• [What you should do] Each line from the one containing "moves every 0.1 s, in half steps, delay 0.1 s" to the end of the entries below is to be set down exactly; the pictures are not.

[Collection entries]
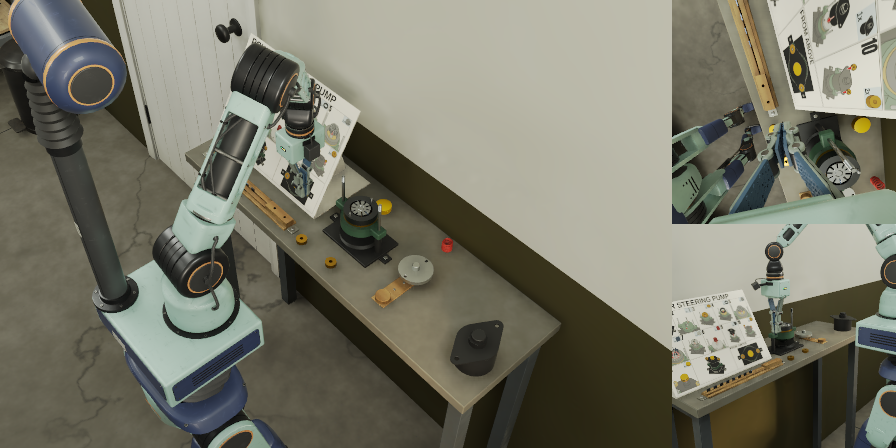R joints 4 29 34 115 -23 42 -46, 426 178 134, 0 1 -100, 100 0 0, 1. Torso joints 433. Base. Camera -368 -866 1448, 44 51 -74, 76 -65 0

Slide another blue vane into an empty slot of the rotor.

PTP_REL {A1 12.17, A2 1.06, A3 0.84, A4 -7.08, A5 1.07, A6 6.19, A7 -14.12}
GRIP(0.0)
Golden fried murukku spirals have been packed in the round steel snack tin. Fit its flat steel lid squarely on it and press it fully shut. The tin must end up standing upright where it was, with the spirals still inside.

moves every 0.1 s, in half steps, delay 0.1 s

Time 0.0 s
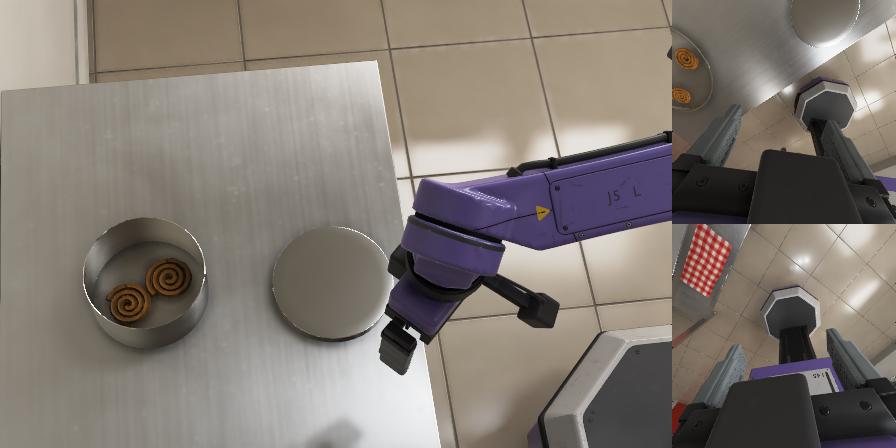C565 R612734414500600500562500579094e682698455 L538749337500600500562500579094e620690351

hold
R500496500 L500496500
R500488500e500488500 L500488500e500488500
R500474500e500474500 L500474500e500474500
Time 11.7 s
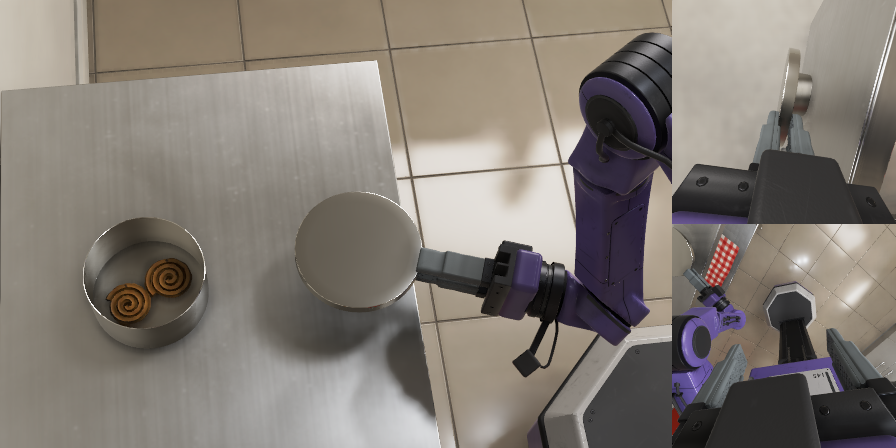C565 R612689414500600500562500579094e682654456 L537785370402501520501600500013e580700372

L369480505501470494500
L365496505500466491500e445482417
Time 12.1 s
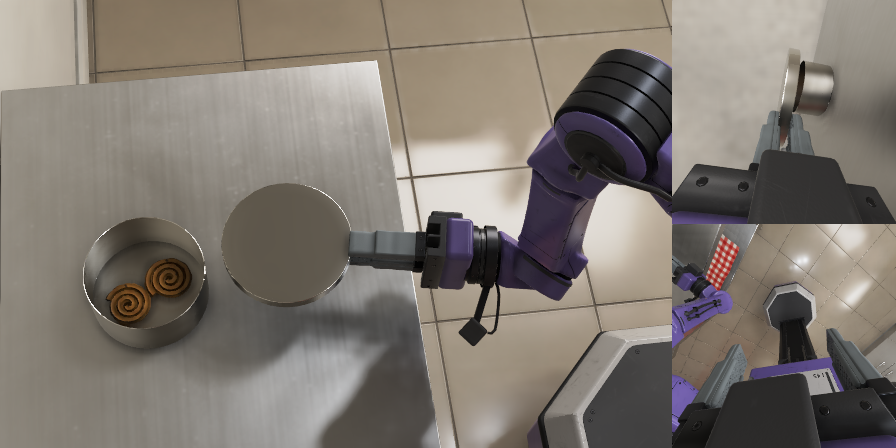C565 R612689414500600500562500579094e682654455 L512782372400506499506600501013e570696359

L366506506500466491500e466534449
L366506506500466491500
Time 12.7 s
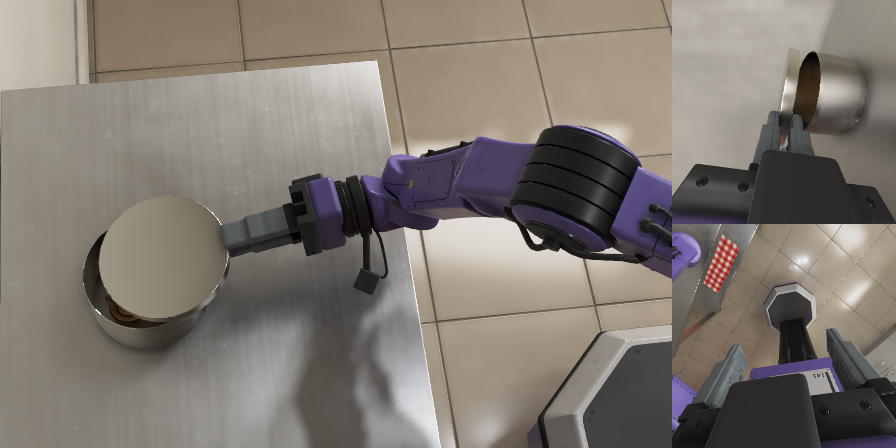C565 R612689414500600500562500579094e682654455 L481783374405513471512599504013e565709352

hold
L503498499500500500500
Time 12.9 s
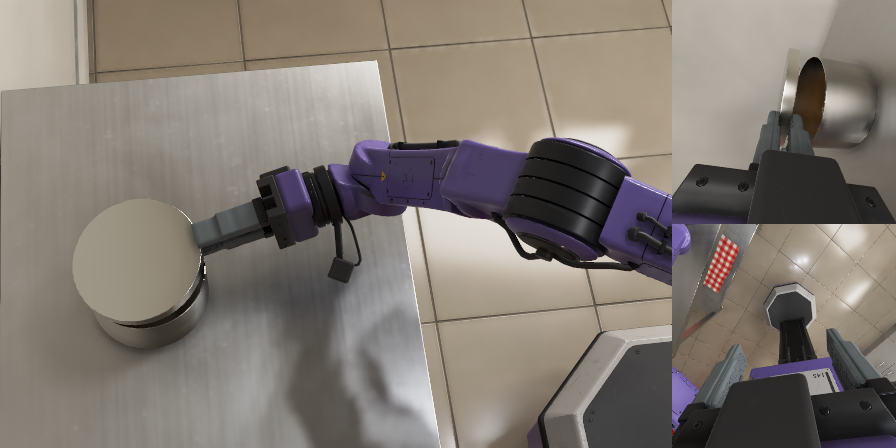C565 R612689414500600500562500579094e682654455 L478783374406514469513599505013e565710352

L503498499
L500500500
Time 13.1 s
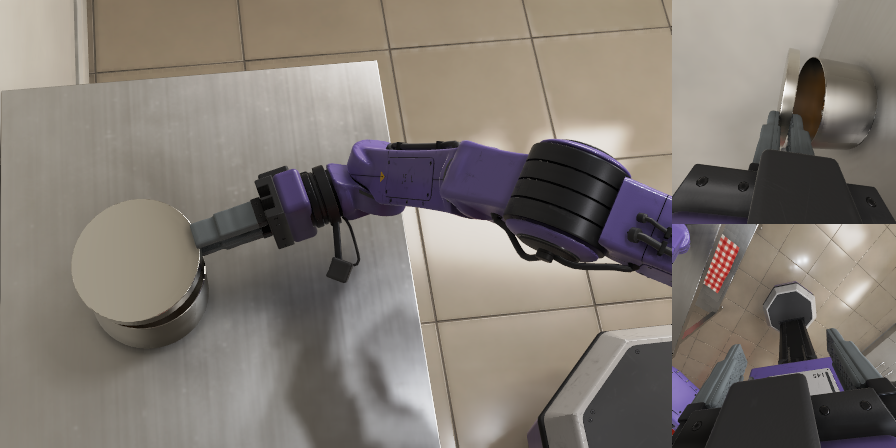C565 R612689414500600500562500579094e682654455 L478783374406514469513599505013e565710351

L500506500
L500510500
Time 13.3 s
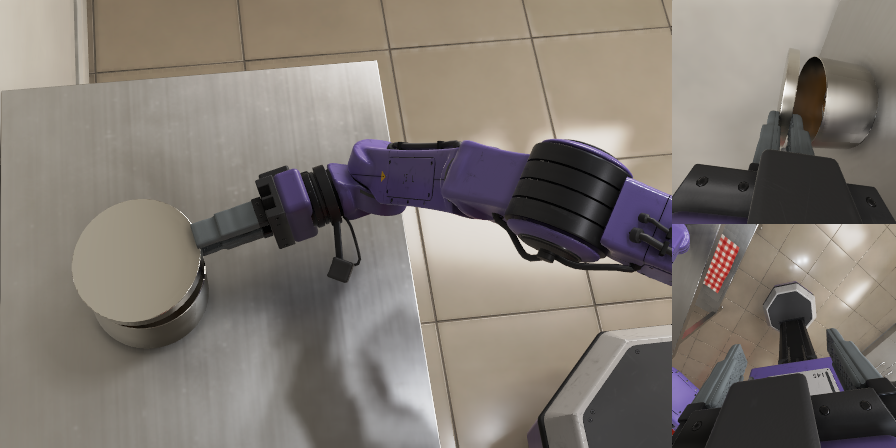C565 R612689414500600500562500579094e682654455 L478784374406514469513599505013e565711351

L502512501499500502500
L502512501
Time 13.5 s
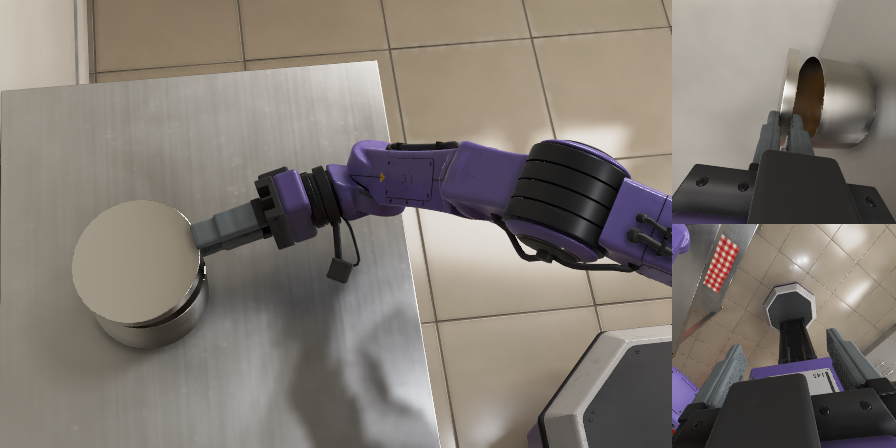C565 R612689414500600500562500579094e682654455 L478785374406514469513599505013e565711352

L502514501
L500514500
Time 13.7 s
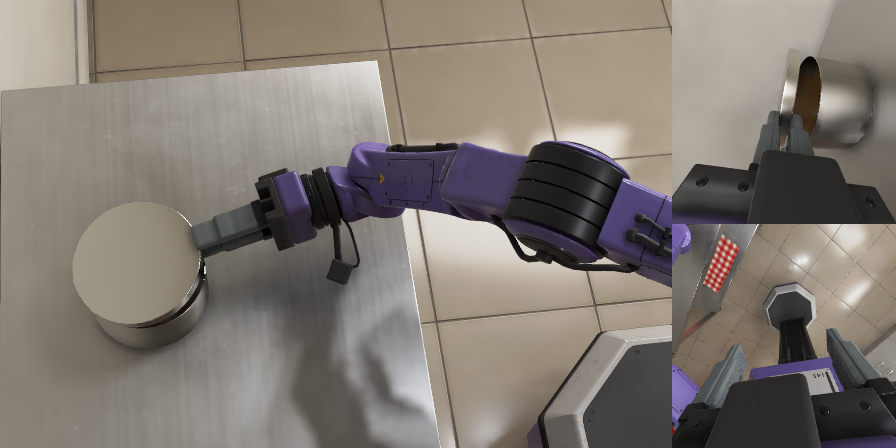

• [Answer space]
moves every 0.1 s, in half steps, delay 0.1 s

Time 0.0 s
C565 R612734414500600500562500579094e682698455 L538749337500600500562500579094e620690351

hold
R500496500 L500496500
R500488500e500488500 L500488500e500488500
R500474500e500474500 L500474500e500474500
Time 11.7 s
C565 R612689414500600500562500579094e682654456 L537785370402501520501600500013e580700372

L369480505501470494500
L365496505500466491500e445482417
Time 12.1 s
C565 R612689414500600500562500579094e682654455 L512782372400506499506600501013e570696359

L366506506500466491500e466534449
L366506506500466491500
Time 12.7 s
C565 R612689414500600500562500579094e682654455 L481783374405513471512599504013e565709352

hold
L503498499500500500500
Time 12.9 s
C565 R612689414500600500562500579094e682654455 L478783374406514469513599505013e565710352

L503498499
L500500500
Time 13.1 s
C565 R612689414500600500562500579094e682654455 L478783374406514469513599505013e565710351

L500506500
L500510500
Time 13.3 s
C565 R612689414500600500562500579094e682654455 L478784374406514469513599505013e565711351

L502512501499500502500
L502512501
Time 13.5 s
C565 R612689414500600500562500579094e682654455 L478785374406514469513599505013e565711352

L502514501
L500514500
Time 13.7 s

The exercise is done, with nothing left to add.